Werdykt krucyfiksu: bawarskie wartości kwestionowane – co teraz?
CSU ubolewa nad decyzją BayVGH, która postrzega krzyże w szkołach średnich jako naruszenie wolności religijnej. Rozgorzała debata.

Werdykt krucyfiksu: bawarskie wartości kwestionowane – co teraz?
Obecnie na nowo ożywia się debata na temat krucyfiksu w szkołach w Bawarii. Orzeczenie Bawarskiego Sądu Administracyjnego (BayVGH) orzekło, że krucyfiks w strefie wejściowej szkoły średniej narusza wolność religijną uczennic. Decyzja ta dotyczy gimnazjum Hallertau w Wolnzach, gdzie dwóch uczniów skarżyło się na obecność krucyfiksu. Według BR.de sąd uznał, że trwale widoczną obecność krzyża w centralnym obszarze szkoły należy postrzegać jako ingerencję w negatywną wolność wyznania.
Krucyfiks, który był powodem sporu prawnego, ma imponującą wysokość 1,5 metra i szerokość 50 centymetrów. Miał on przedstawiać konfrontację z symboliką religijną, którą powodowie odrzucili w latach szkolnych. Wcześniej bezskutecznie próbowali podjąć działania przeciwko temu symbolowi przed Sądem Administracyjnym w Monachium. Decyzja BayVGH pozostawia również otwartą kwestię, czy istnieją regulacje prawne dotyczące eksponowania krucyfiksów w szkołach średnich. Natomiast bawarska ustawa o oświacie i nauczaniu stanowi, że w każdej klasie w szkołach podstawowych, gimnazjalnych i specjalnych należy postawić krzyż, o ile rodzice nie sprzeciwią się temu.

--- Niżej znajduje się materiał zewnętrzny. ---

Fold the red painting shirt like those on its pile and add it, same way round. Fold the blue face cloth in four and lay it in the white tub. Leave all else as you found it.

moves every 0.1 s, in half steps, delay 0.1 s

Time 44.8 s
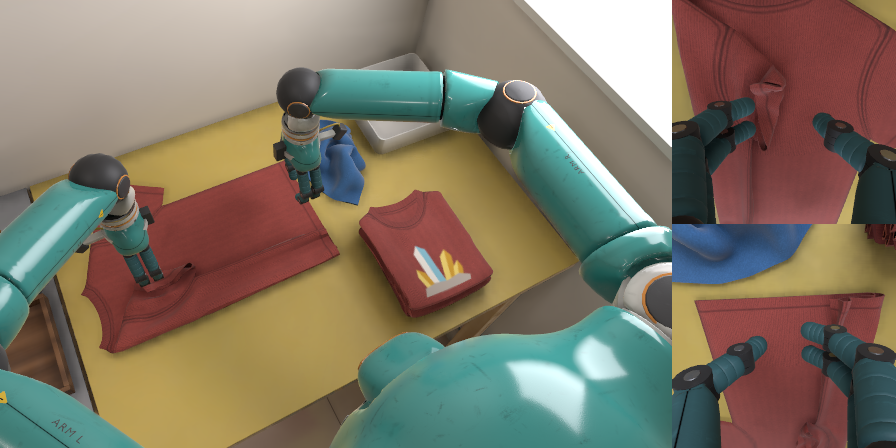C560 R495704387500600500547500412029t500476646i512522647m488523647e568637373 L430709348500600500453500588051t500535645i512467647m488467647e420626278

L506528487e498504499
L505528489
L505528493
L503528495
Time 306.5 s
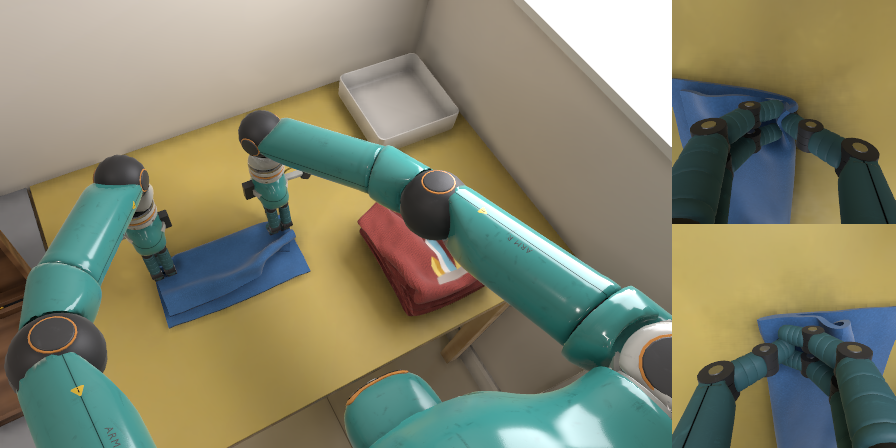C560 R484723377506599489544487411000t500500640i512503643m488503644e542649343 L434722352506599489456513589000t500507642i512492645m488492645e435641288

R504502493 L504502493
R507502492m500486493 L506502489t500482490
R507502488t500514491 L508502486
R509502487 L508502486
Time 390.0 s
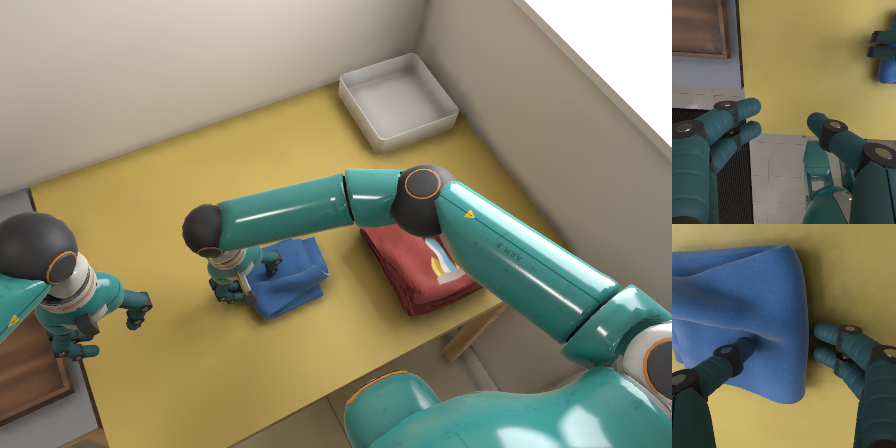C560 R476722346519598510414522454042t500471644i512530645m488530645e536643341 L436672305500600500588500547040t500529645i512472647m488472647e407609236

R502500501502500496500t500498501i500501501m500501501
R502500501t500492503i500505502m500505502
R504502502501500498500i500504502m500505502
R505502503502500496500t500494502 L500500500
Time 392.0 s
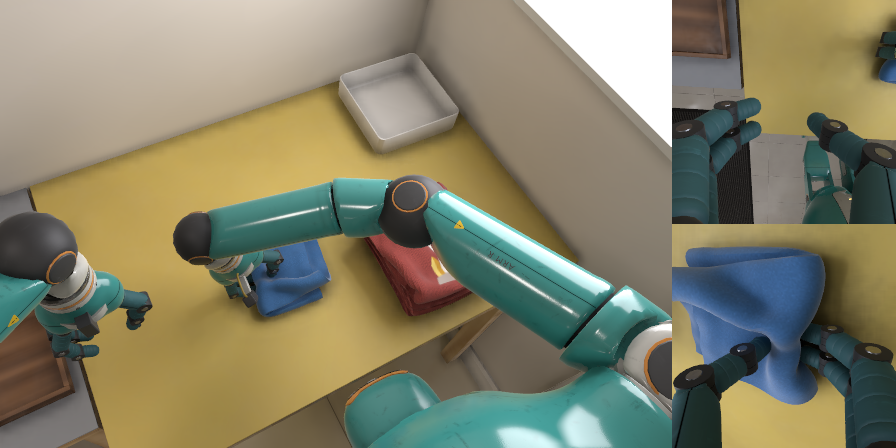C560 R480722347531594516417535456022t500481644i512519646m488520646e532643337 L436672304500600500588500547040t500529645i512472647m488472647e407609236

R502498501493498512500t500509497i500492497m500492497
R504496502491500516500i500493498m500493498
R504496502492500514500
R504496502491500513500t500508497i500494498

Reakcje polityczne na wyrok
Na reakcje polityków nie trzeba było długo czekać. Lider grupy parlamentarnej CSU Klaus Holetschek z żalem przyjął werdykt i podkreślił, że krzyż symbolizuje takie wartości, jak dobroczynność i odpowiedzialność. Wyjaśnił, że należy szanować orzeczenia sądów, ale jednocześnie zaznaczył, że nie jest to fundamentalne orzeczenie przeciwko krzyżom w szkołach. Holetschek wykluczył zmianę przepisów w Bawarii i powtórzył: „Bawaria będzie w dalszym ciągu wyrażać swoje wartości krzyżem”. Dla porównania premier Florian Herrmann podkreśla, że jest to odosobniony wyrok i że wyrok stanowi „mocny cios” dla chrześcijaństwa w Bawarii. Wolni Wyborcy również wyrazili niezadowolenie z tej decyzji i uznali ją za krok wstecz dla tradycyjnie chrześcijańskiego społeczeństwa.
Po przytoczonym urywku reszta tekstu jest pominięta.